ODÉSIA

    Os anos setenta corriam céleres, estávamos já perto da metade e eu, jovem diretor da Labre¹, Secção Estadual do Rio de Janeiro, estava me preparando com o Conselheiro Antenor Luz (PY1CMS) para ir à reunião do Conselho Federal da Entidade, que se encontrava, de dois em dois anos, em Brasília, para deliberar sobre os destinos do Radioamadorismo e da Labre. Estas reuniões aproximavam diretores das seccionais de todo o Brasil, e a idéia de encontrar-me com colegas com quem falava diariamente pela radioemissão, mas não os via há anos, me agradava muito. Isto sem falar nas memoráveis reuniões, onde se debatiam os problemas das comunicações dos radioamadores no Brasil.
    O dia do embarque chegou breve e um avião da Varig que decolara no Rio de Janeiro, aterrizava, horas depois, no aeroporto de Brasília. Uma breve corrida de táxi e estávamos na recepção do Hotel Nacional,confirmando as reservas que a eficiente secretaria Mary havia feito dias antes.
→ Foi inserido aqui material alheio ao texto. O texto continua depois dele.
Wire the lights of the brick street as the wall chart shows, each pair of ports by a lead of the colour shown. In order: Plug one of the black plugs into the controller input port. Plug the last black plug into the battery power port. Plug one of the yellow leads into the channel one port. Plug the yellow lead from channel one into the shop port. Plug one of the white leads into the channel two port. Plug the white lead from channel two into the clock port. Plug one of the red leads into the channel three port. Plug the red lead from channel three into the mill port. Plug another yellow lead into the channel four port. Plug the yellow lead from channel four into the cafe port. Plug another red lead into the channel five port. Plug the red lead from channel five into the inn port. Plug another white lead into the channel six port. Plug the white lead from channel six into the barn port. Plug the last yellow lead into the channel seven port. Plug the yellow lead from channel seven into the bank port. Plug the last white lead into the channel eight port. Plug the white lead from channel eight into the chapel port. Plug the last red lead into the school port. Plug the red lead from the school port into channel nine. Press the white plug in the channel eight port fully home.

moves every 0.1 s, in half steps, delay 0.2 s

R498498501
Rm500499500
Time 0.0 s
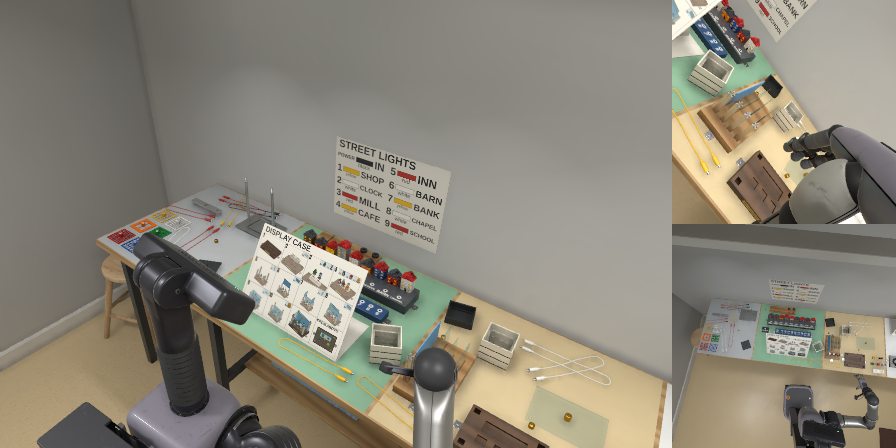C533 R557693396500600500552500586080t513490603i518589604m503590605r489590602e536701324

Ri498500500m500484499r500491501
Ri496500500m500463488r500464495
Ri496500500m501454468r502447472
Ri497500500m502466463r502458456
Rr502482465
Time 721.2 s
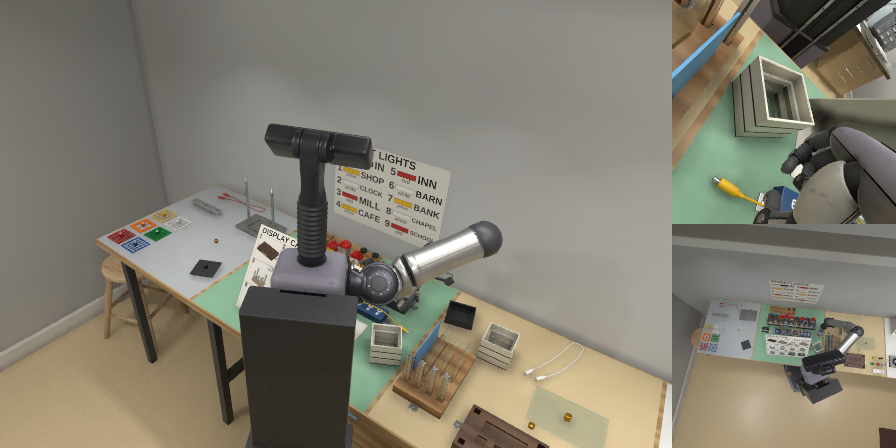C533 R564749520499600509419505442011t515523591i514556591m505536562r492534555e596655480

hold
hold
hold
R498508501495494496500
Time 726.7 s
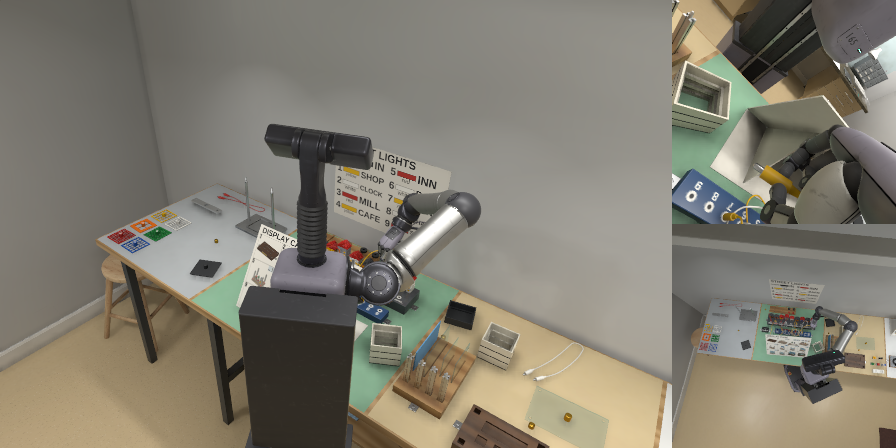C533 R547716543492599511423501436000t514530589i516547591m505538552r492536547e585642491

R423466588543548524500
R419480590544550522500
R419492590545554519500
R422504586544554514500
    Depois de alojados, descemos para o salão de recepção do hotel para cumprimentar alguns colegas que já haviam chegado. Foi uma alegria rever estes amigos, diretores das regionais da Labre Ceará, Rio Grande do Norte, Amazonas etc. Durante esta conversação, fomos abordados por um rapazinho que nos entregou alguns cartões de visita e apontou para fora do hotel. Ao examinar o cartão, percebi que se tratava de uma mulher e que oferecia serviços de companhia para senhores de fino trato! Resolvi ir ver as "meninas", mas o rapazote nos alertou que elas tinham restrições aos senhores cariocas. Isto me instigou mais a ir lá fora saber que diabos os meus colegas do Rio de Janeiro haviam aprontado com as "moças". Saímos, eu e mais dois colegas para investigar.
    Do lado de lá, três belas mulheres sorriam com "olhares de aves que viram minhoca" quando nos aproximávamos. Estavam bem vestidas e dirigi-me àquela cuja aparência física mais me agradou. Na verdade, só pretendia conversar...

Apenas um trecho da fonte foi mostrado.